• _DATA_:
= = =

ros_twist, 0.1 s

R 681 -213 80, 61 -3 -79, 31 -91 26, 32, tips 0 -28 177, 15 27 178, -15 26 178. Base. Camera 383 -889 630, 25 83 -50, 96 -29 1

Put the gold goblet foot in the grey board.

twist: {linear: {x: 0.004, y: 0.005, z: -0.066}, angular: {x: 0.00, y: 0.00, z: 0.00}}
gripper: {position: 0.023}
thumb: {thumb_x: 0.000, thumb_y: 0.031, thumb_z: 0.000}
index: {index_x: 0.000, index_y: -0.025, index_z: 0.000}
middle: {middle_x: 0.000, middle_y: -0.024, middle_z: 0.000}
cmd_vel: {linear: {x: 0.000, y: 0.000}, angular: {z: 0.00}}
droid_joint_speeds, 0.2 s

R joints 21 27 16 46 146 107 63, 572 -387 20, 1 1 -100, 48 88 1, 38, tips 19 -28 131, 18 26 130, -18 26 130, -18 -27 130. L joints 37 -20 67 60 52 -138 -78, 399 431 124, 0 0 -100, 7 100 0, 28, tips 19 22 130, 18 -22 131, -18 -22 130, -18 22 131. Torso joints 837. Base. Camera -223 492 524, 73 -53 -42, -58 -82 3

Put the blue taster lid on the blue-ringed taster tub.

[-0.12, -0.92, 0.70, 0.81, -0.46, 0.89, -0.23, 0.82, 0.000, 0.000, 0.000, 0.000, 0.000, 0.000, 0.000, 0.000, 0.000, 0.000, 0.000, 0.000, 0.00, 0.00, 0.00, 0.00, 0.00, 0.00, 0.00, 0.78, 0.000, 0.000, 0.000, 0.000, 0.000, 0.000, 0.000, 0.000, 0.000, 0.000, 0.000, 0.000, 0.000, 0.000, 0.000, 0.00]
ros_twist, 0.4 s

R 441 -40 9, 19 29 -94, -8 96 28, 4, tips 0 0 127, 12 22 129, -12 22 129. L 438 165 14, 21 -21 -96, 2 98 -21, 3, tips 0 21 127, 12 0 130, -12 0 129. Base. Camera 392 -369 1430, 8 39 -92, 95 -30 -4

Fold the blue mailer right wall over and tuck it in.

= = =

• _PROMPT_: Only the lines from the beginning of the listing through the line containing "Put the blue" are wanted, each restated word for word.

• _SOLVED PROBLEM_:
ros_twist, 0.1 s

R 681 -213 80, 61 -3 -79, 31 -91 26, 32, tips 0 -28 177, 15 27 178, -15 26 178. Base. Camera 383 -889 630, 25 83 -50, 96 -29 1

Put the gold goblet foot in the grey board.

twist: {linear: {x: 0.004, y: 0.005, z: -0.066}, angular: {x: 0.00, y: 0.00, z: 0.00}}
gripper: {position: 0.023}
thumb: {thumb_x: 0.000, thumb_y: 0.031, thumb_z: 0.000}
index: {index_x: 0.000, index_y: -0.025, index_z: 0.000}
middle: {middle_x: 0.000, middle_y: -0.024, middle_z: 0.000}
cmd_vel: {linear: {x: 0.000, y: 0.000}, angular: {z: 0.00}}
droid_joint_speeds, 0.2 s

R joints 21 27 16 46 146 107 63, 572 -387 20, 1 1 -100, 48 88 1, 38, tips 19 -28 131, 18 26 130, -18 26 130, -18 -27 130. L joints 37 -20 67 60 52 -138 -78, 399 431 124, 0 0 -100, 7 100 0, 28, tips 19 22 130, 18 -22 131, -18 -22 130, -18 22 131. Torso joints 837. Base. Camera -223 492 524, 73 -53 -42, -58 -82 3

Put the blue taster lid on the blue-ringed taster tub.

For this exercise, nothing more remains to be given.